The Northwest Scientific Association's 82nd annual meeting will be held at the college from March 24 to 27 in the New Science Center. This event is co-sponsored by Cascadia Prairie-Oak Partnership of the Ecoregional Science Conference and the Northwest Lichenologists.
The theme of the conference will be disturbances, biological legacies, and conservation of areas from Mt. St. Helens to the Oak-Prairie lowlands.
Scientists, students, researchers and interested community members are welcome to attend. However, pre-registration is necessary, including cost of attendance, field trips and a banquet meal. Priority registration is March 10, and afterwards costs will increase.
Cost of attendance is $120 for professionals, $145 after March 10, or $50 for students. The banquet meal costs $40 per person and boxed lunches for the field trips range from $12 to $30, depending on the selection.

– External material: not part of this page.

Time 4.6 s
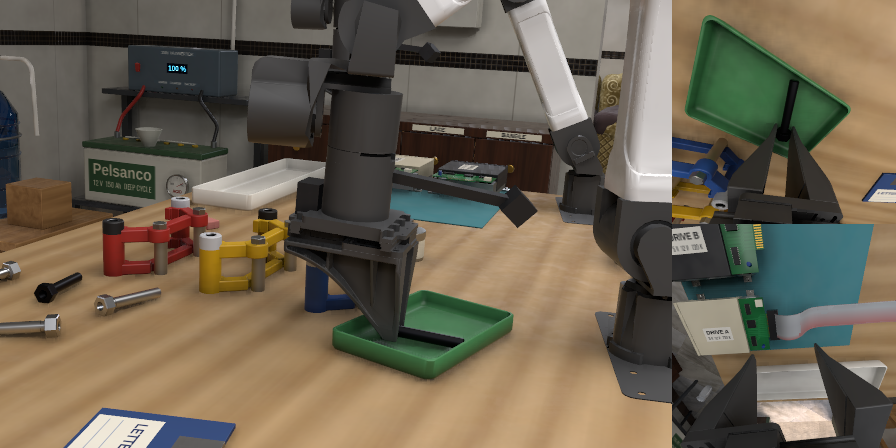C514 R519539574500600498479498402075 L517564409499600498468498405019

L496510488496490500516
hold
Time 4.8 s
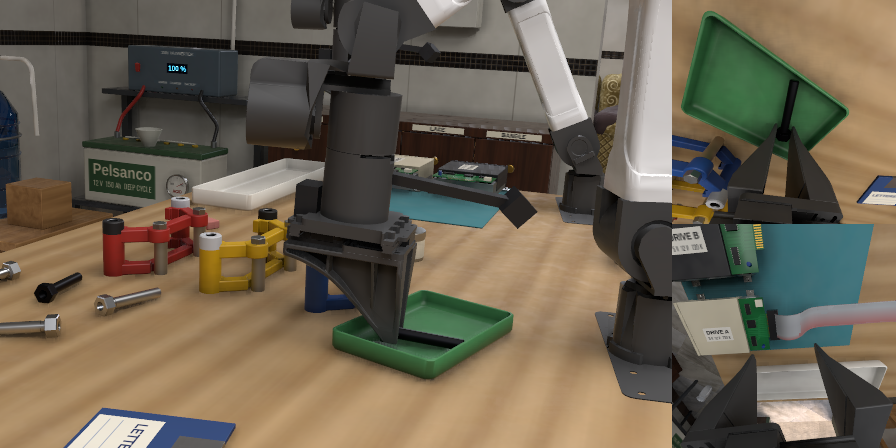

A 2010 Student Research Grant will be available. More information about the grant can be found on the Northwest Science web page.
The two groups, Northwest Science Association and Cascadia Prairie-Oak Partnership, will be producing an issue of Northwest Science from the abstracts indicated as offered to the journal when submitted. Topics for submission include woodland ecology, management and conservation for the valley to prairie areas.
Specific topics will be covered, including presentations on the Mt. St. Helens eruptive period and Prairie-Oak Woodland restoration and management.
Also, general sessions will be held on many topics, including tectonics and magnetism, geomorphology, geologic hazards and paleontology, a variety of different biology topics, invasive species control, rare species reintroductions, climate change and ecology and the human dimension.
March 24 events will include discussing how to restore invaded prairies and a pre-field trip meeting. In the evening there will be a gathering at the Olympic Club. The next day, there will be a symposia and technical sessions, another gathering in the evening, a silent auction and a banquet.
March 26 will include another symposia, concurrently running technical and poster sessions. There will be Northwest Science Association and Cascadia Prairie-Oak Partnership business meetings with lunches.
Symposium topics will include "The Biological, Landscape, and Disturbance Legacies of Railroad Logging: 50 to 130 Years of Post-Disturbance Recovery," "Floristic Quality Assessment: Opportunities for Application in the Pacific Northwest" and "People-Plant Interactions On Prairie-Oak Woodland landscapes through time."